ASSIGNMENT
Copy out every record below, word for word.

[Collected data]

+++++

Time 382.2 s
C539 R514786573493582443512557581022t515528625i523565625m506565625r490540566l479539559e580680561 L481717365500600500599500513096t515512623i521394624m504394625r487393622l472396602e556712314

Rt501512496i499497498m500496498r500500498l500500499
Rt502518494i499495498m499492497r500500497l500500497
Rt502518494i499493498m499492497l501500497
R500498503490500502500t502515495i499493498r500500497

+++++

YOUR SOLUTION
Time 382.2 s
C539 R514786573493582443512557581022t515528625i523565625m506565625r490540566l479539559e580680561 L481717365500600500599500513096t515512623i521394624m504394625r487393622l472396602e556712314

Rt501512496i499497498m500496498r500500498l500500499
Rt502518494i499495498m499492497r500500497l500500497
Rt502518494i499493498m499492497l501500497
R500498503490500502500t502515495i499493498r500500497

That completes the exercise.